Star Schema Modeling
Star schema isn't legacy — it's the reason your CFO's revenue number matches finance's spreadsheet when both query from fct_orders at the same grain. Dimensional modeling survived Hadoop, survived the lakehouse, because grain discipline beats clever normalization for analytics workloads.
Facts and dimensions
Fact table — numeric measures + foreign keys to dimensions:
CREATE TABLE fct_orders (
order_id BIGINT, -- degenerate dimension
order_date_key INT, -- FK to dim_date
customer_key INT, -- FK to dim_customer
product_key INT, -- FK to dim_product
quantity INT,
gross_amount DECIMAL(18,2),
discount_amount DECIMAL(18,2),
net_amount DECIMAL(18,2)
);
Dimension tables — descriptive context:
CREATE TABLE dim_customer (
customer_key INT PRIMARY KEY,
customer_id VARCHAR,
name VARCHAR,
segment VARCHAR,
country VARCHAR
);
Analysts filter and group on dimensions; facts supply numbers.
Declare grain explicitly
Before writing SQL, finish this sentence: "One row represents ___."
| Fact | Grain |
|---|---|
fct_order_lines |
One product line on one order |
fct_orders |
One order header (risky if lines differ) |
fct_daily_inventory |
One product-warehouse-day snapshot |
Mixing grains in one fact table creates double-counting when summing measures. Split facts instead of bolting line and header measures together.
Document grain in dbt:
models:
- name: fct_order_lines
description: "One row per order line item. Do not sum with header-level facts."

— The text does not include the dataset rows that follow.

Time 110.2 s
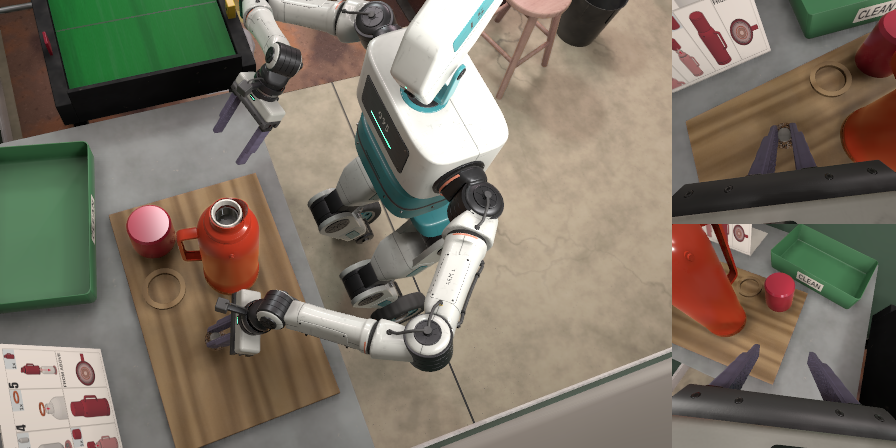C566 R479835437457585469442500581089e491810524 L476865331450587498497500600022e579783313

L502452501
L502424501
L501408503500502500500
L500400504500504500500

Additive, semi-additive, non-additive
- Additive — sum across all dimensions (
quantity,revenue) - Semi-additive — sum across some dims, not time (
account_balance) - Non-additive — ratios (
margin_pct) — compute from summed components, not average of ratios
-- Wrong: average of daily margins
SELECT avg(margin_pct) FROM fct_daily_store;
-- Right: ratio of sums
SELECT sum(profit) / sum(revenue) FROM fct_daily_store;
Conformed dimensions
dim_date and dim_customer shared across fact tables enable consistent drill-across:
fct_sales ──▶ dim_customer ◀── fct_support_tickets
└──▶ dim_date ◀──┘
Without conformed dimensions, "customers" means different things in sales vs support reports.
Role-playing dimensions
Same physical dim_date joins multiple roles via views or aliases:
SELECT *
FROM fct_orders o
JOIN dim_date d_order ON o.order_date_key = d_order.date_key
JOIN dim_date d_ship ON o.ship_date_key = d_ship.date_key;
Or create views dim_order_date, dim_ship_date pointing at dim_date.
Degenerate dimensions
Natural keys stored in fact without separate dimension — order_id, invoice_number. No attribute table needed; still useful for drill-through.

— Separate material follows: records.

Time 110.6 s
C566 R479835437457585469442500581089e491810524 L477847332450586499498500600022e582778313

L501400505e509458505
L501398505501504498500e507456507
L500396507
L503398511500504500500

Star vs snowflake vs wide tables
| Approach | Tradeoff |
|---|---|
| Star | Simple joins, wider dimensions |
| Snowflake | Normalized dims, more joins |
| Single wide table | Fast scans, duplication, brittle schema |
Cloud columnar engines handle wide denormalized dimensions well. Normalize when dimension rows exceed millions with sparse attributes — or use entity-attribute-value (usually avoid).
Building stars in dbt
Staging → intermediate → marts:
stg_orders ──┐
stg_order_items ──┼──▶ int_order_lines ──▶ fct_order_lines
dim_product ──────┘
dim_customer (SCD2 snapshot)
dim_date (generated spine)
Facts reference surrogate keys from dimensions. Load dimensions before facts or use late-binding date-range joins for Type 2.
Common mistakes
Fan traps from joining facts through shared dimensions at wrong grain. Junk dimensions stuffing low-cardinality flags into one table — acceptable at small scale. Null foreign keys breaking inner joins — use unknown dimension rows.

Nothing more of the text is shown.